Although the oral polio vaccine hypothesis may be fatally wounded in the view of Preston Marx of Tulane University Primate Centre, that doesn't exclude other iatrogenic possibilities. Marx presented his research into the potential role of unsterile injecting equipment not only in spreading HIV, but in turning it into an aggressive human immunodeficiency virus in the first place.

Marx began to be interested in this possibility after looking for human HIV-2 infection in West Africa that might be associated with sooty mangabey contact. These primates are the hosts of SIVsm, the ancestor of HIV-2, and Marx was surprised to find little evidence of HIV-2 infection. Only 2 individuals out of 9509 in Sierra Leone were HIV-2-positive, despite no difficulties in finding SIVsm-positive mangabeys kept as household pets. Might HIV-2 be a relatively non-pathogenic infection, also difficult to transmit onward due to extremely low viral titre? Cohort evidence certainly suggests this is so, and that HIV-2 can incubate for upwards of 40 years.

Had something occurred to amplify the virulence of HIV-1 after its transfer from chimpanzees? It is known that SIV becomes more aggressive if passaged through a new host, especially if the index case is experiencing primary infection. Might HIV-1 not do the same? And what would provide the most efficient means of passaging HIV through multiple hosts?

Marx points to the massive increase in the use of antibiotics and injections in Africa during the 1950s. Before the Second World War, syringe use was limited because they were expensive and made out glass. Plastic syringes were introduced in 1959, when their cost dropped up to one hundred fold, and the use of penicillin and choloroquine became more common in Africa. Re-use of syringes was so commonplace as to be unremarkable, and continues, and Marx points out that "if we are correct about this, ...we will continue to get new strains. It could wreck vaccine research."

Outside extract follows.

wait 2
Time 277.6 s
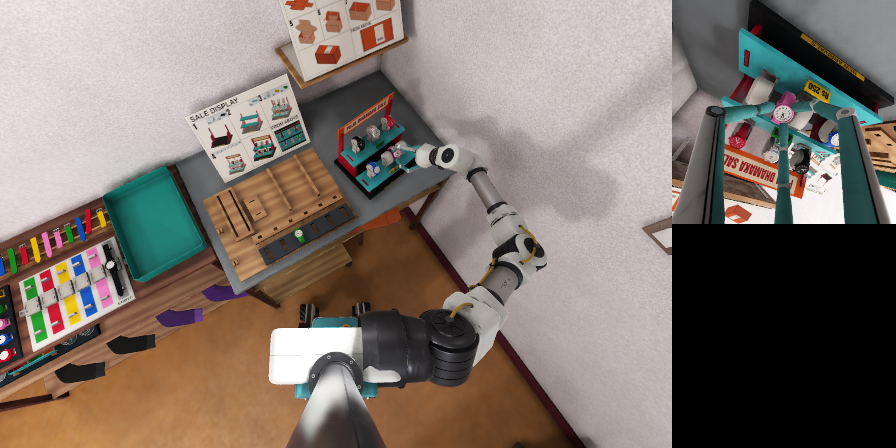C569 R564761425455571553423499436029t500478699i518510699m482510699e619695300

Charles Gilks of Liverpool University School of Tropical Medicine points out that the extremely high prevalence of hepatitis C in Egypt is directly attributable to injectable treatments used to combat schistosomiasis in mass campaigns during the 1950s. He also points out that human/chimpanzee contact accelerated hugely in the 20th century driven by the imperatives of medical and scientific research. Chimps were used in malaria experiments because it was noted that they carried three out of four of the malaria parasite species which affected humans. Doctors are known to have injected themselves with blood from malarial chimps in the 1930s, and subsequent experiments included the injection of chimp blood into 20 individuals in Antwerp and prisoners in the USA. It was feared at the time that if malaria was eradicated by measures such as DDT spraying in the developing world, chimps might serve as a reservoir for renewed human exposure, in just the same way as a rat recently infected a small girl in the Netherlands with a pox virus that caused severe illness - in the very year smallpox is expected to be eradicated.

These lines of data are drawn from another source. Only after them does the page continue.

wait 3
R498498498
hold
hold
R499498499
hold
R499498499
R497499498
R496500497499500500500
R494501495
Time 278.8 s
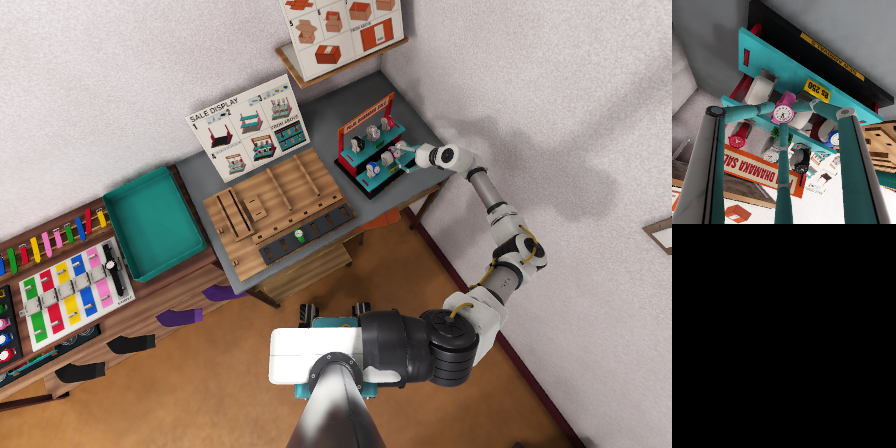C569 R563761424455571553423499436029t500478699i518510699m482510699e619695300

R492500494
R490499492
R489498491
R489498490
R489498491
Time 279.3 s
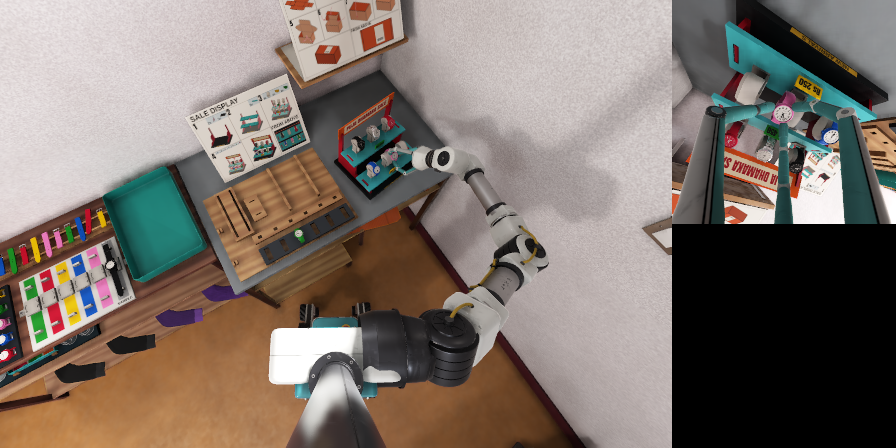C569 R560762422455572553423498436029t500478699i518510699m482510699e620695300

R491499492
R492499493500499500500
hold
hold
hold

Animals will always provide a reservoir for viruses which could threaten human populations, no matter how conceited we become about our ability to manage the world of microbes and their genetic code. As organiser Robin Weiss pointed out, "There are lots of instances of transfer of other retroviruses from animals to humans". But humans too have the potential to wreak terrible havoc, and the Royal Society meeting was a welcome opportunity to review concerns about the potential role of medical science in causing or amplifying the HIV epidemic. "There is good veterinary and human evidence of iatrogenic transfer of retroviruses", Robin Weiss told the meeting.

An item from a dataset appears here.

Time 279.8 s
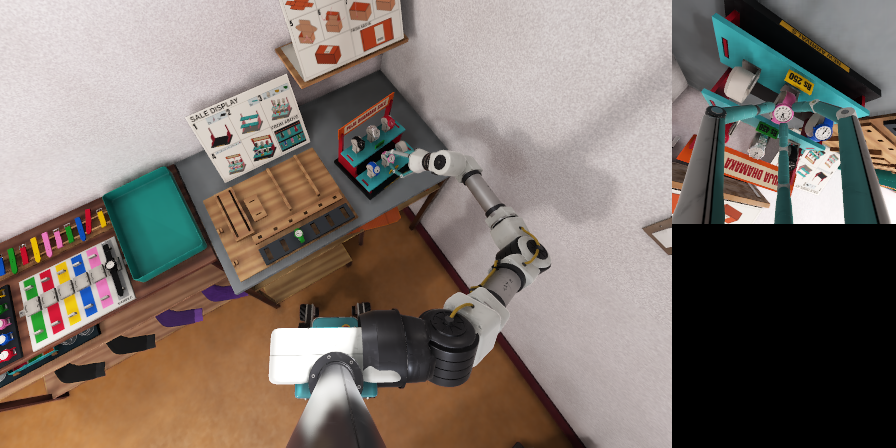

Does it matter where HIV came from? "Unless we understand where HIV came from we run the risk of new emergencies, and unless we understand the ecology that allowed it to spread, we will be unable to control newly identified diseases", said Preston Marx on the opening day of the meeting, in response to criticims that the meeting was irrelevant to the needs of the developing world. Rarely has an HIV science meeting asked more relevant questions. As Albert Osterhaus noted in his scene setting presentation that opened the meeting, "HIV is the champion zoonosis of recent years".